According to the report, of the 24,865 Iraqis tragically killed during the two-year period, just 11 percent, or 2,671, were victims of terrorists. Three times that many (8,935) were killed in gang- or crime-related violence. (The report failed to note how many of those killed were suspected criminals or gang members themselves, which is probably unknowable.) The rest of the people were killed by US forces.

A search of Lexis Nexis for that period shows American newspapers ran more than 1,000 news pieces a month about terrorists in Iraq. That's about nine articles published for each person actually killed by a terrorist in Iraq. In reality, terrorists had managed to kill just one out of every 10,000 Iraqis a year over the two-year period. To put that in perspective, consider that the odds a typical American driver will die in a car wreck in a given year are also one in 10,000.

A recent written communication between al Qaeda cell members seized in an April raid on an al Qaeda hideout in Iraq could give the world its first glimpse of what the terrorist situation in Iraq really looks like.

According to the translated document, which details the problems the jihadists are facing in Iraq, al Qaeda has spent too much time on what it calls a "media-oriented policy" in which it blows up people and things to attract media coverage without a clear comprehensive plan to capture an area or an enemy center.
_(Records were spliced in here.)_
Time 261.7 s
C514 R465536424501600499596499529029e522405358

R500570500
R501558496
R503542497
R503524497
Terrorist leaders admit in the document that Baghdad jihadist cells are capable of only "hit and run" operations that create the impression on the news that the American forces are losing. These attacks are not considered to be more than "a daily annoyance to the Shiite government," according to the document and preoccupation with this strategy to get media coverage has "delayed more important operations such as taking control of ... a university, a hospital or a Sunni religious site."

So what's the total number of al Qaeda fighters in the Baghdad area, according to the document? Just 110.
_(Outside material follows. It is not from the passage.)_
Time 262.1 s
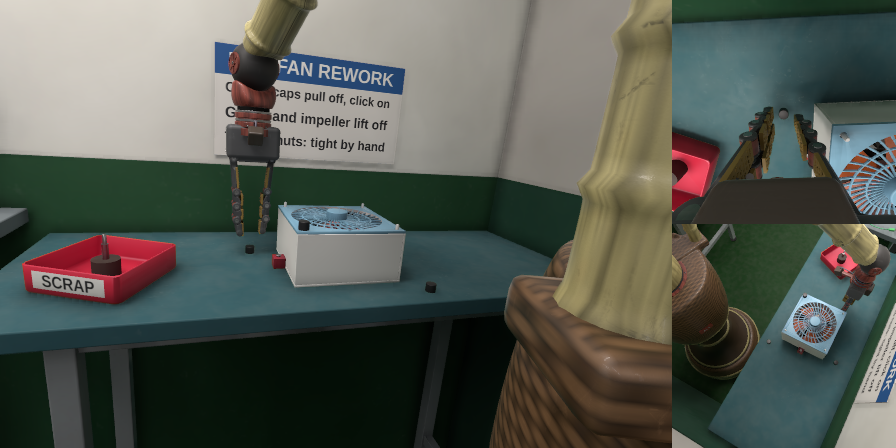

Let me get this straight: According to the mainstream media, the US was supposed to begin planning an exit strategy last year because 110 jihadists who can't even capture a hospital claimed to have won a war they barely qualify as bit players in?
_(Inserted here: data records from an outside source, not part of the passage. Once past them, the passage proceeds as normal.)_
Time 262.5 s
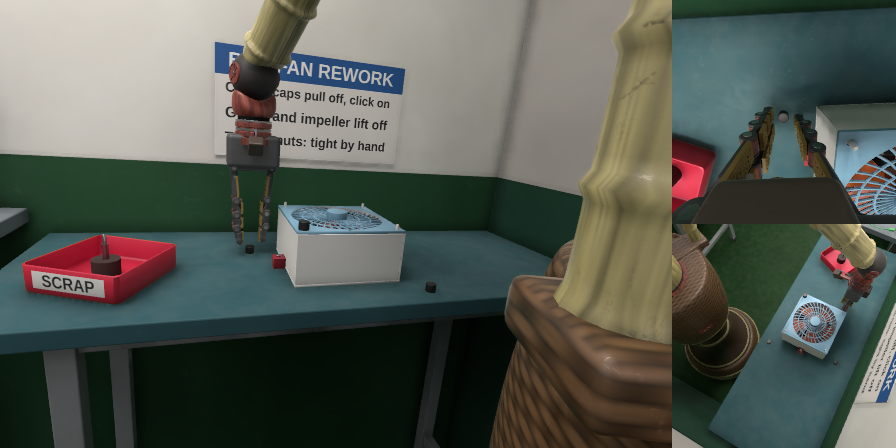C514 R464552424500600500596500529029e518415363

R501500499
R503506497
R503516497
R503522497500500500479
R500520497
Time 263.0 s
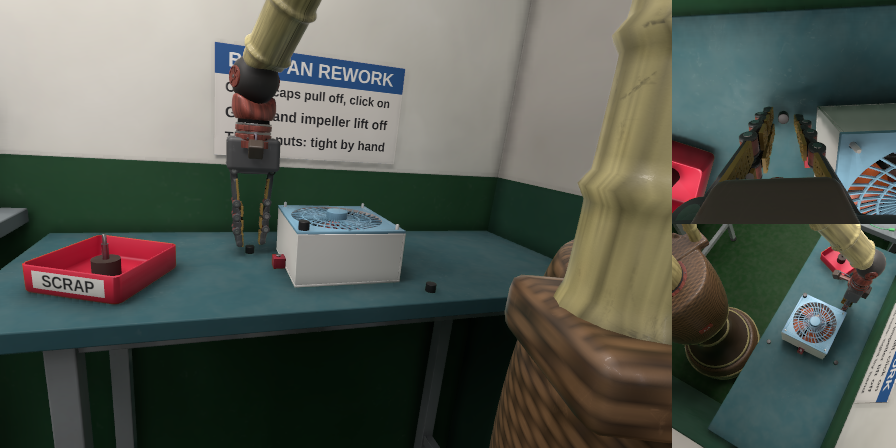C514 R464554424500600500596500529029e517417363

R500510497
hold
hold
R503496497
By March, the big newspapers' fascination with the terrorists and their antics had dissipated. After bombings and retaliatory bombings of a few Sunni and Shiite mosques, the big dailies declared an all-out civil war was going on. This was what would finally bring Iraq to its knees. News reports instantly began attributing many of the murders and bombings in Iraq to "sectarian" violence. How the reporters now knew that the ongoing, daily killings they once largely attributed to the terrorists were actually sectarian was never explained.

Whatever the case, Iraq was falling apart, mainstream reporters wrote in article after article with datelines in Baghdad, where a lot of the media stays firmly tucked away from danger in the Green Zone.

A little-known statistic tracked by the Defense Department could shed some light on this situation: During the invasion of Iraq, 692 journalists were embedded with coalition forces. Today, that number has dwindled to 32. There are 18 sprawling provinces in Iraq, so that's less than two journalists on average in each province. (More than 32 journalists cover Charlotte on any given weekday, and Charlotteans still have no idea what is really going on here.)

Whatever the case, the much-anticipated civil war has yet to unfold, and last month the Washington Post even went so far as to charge that the US government tricked the paper by "inflating al Qaeda's role in Iraq." That's rubbish. I know this because for more than a year now I've read the Defense Department's weekly transcripts of its press conferences with the media -- press conferences in which American military leaders repeatedly begged reporters to stop over-inflating the role of al Qaeda and then the role of sectarian violence in Iraq.

These days, it's looking more like much of the killing in Iraq is being done by a criminal element whose workings even our generals admit in press conferences they don't fully understand.

So is Iraq going to hell in a hand basket? I haven't the vaguest idea, and neither, as best as I can tell, does mainstream American media.